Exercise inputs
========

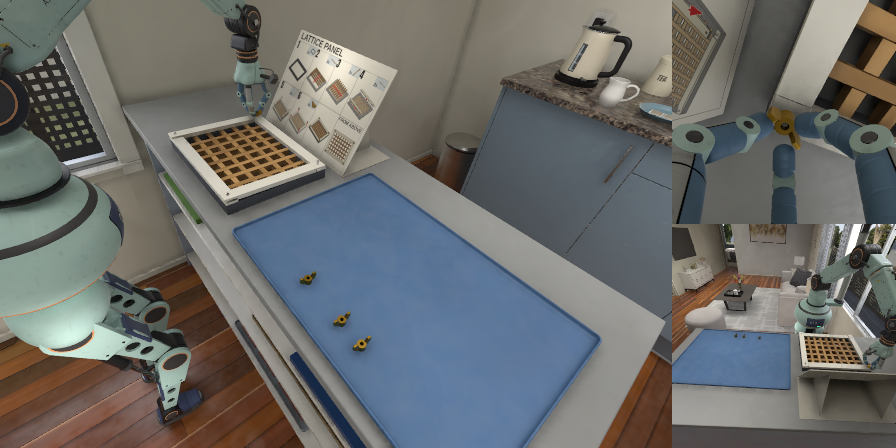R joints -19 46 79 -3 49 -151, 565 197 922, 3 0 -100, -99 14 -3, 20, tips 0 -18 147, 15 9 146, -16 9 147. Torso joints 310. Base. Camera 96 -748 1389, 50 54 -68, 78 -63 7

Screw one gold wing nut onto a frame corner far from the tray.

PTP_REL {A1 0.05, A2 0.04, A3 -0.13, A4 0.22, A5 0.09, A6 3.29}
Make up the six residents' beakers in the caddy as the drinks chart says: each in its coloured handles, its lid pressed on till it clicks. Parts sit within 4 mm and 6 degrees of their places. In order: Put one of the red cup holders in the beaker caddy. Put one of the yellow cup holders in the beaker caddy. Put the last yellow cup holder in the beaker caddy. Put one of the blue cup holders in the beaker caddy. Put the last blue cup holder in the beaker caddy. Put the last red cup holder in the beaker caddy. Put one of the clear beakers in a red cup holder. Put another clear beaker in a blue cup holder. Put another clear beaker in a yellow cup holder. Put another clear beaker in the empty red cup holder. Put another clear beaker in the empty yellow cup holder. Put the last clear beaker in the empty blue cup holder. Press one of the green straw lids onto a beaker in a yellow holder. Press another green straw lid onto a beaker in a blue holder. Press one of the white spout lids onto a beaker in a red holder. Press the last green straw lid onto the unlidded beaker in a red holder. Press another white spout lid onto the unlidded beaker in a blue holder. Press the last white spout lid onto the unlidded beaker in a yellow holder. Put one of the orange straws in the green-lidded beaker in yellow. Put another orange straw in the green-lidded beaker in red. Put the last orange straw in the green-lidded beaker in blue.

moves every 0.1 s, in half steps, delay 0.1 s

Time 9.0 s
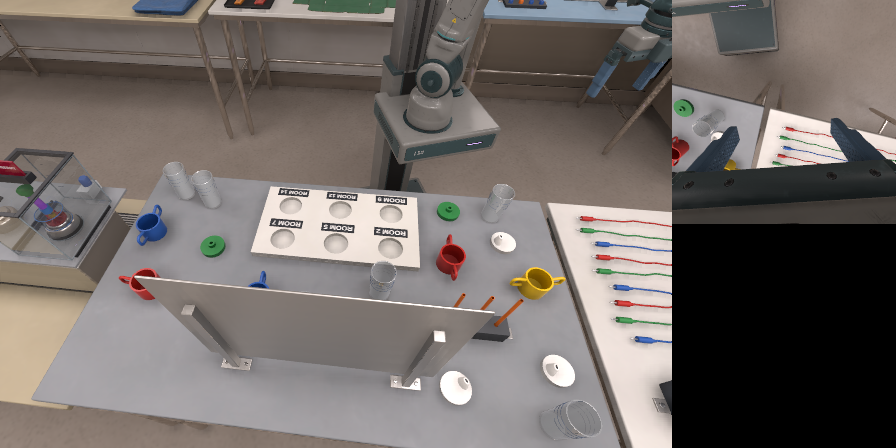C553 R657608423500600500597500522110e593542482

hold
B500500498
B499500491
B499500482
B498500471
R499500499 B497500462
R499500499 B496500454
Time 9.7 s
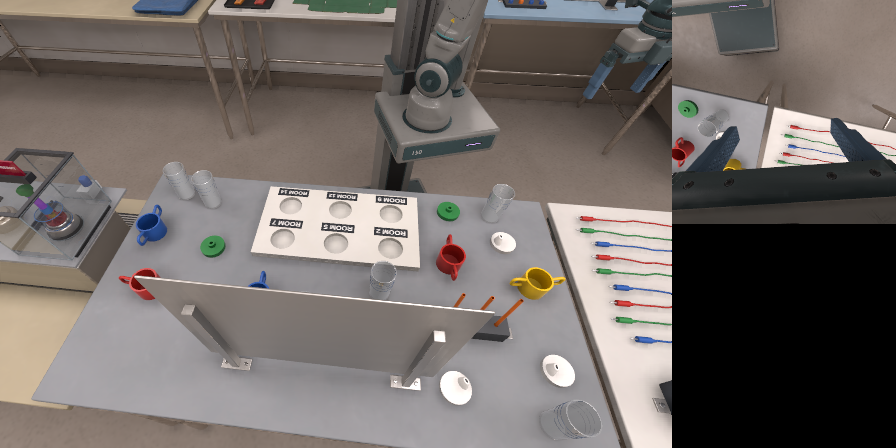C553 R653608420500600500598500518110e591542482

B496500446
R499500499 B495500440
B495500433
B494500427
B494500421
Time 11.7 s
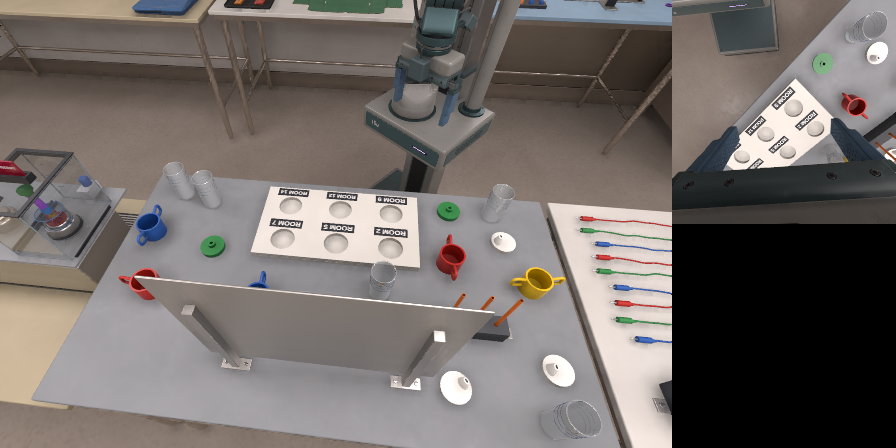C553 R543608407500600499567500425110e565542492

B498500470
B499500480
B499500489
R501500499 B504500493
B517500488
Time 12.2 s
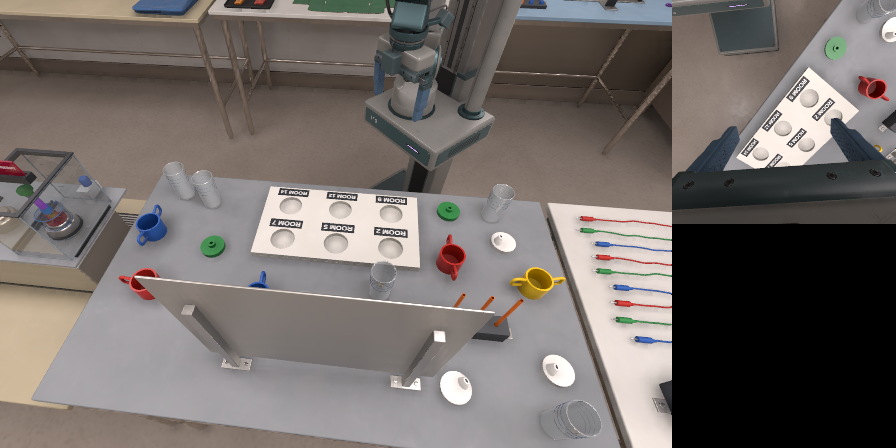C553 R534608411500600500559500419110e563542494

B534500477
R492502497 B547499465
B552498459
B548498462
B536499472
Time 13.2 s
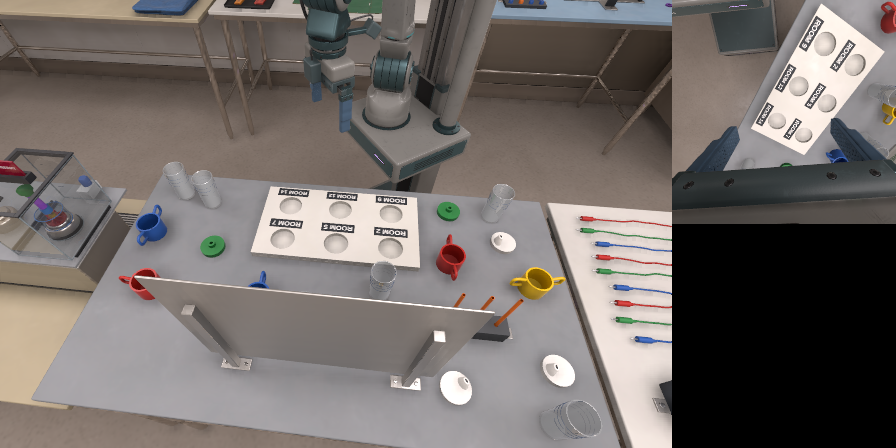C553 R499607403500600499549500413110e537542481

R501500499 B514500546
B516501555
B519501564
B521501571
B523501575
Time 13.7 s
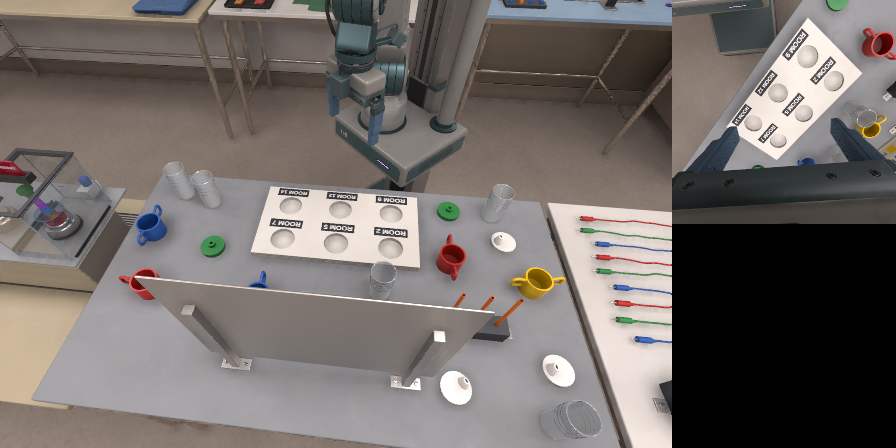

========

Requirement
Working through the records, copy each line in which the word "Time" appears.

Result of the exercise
Time 9.0 s
Time 9.7 s
Time 11.7 s
Time 12.2 s
Time 13.2 s
Time 13.7 s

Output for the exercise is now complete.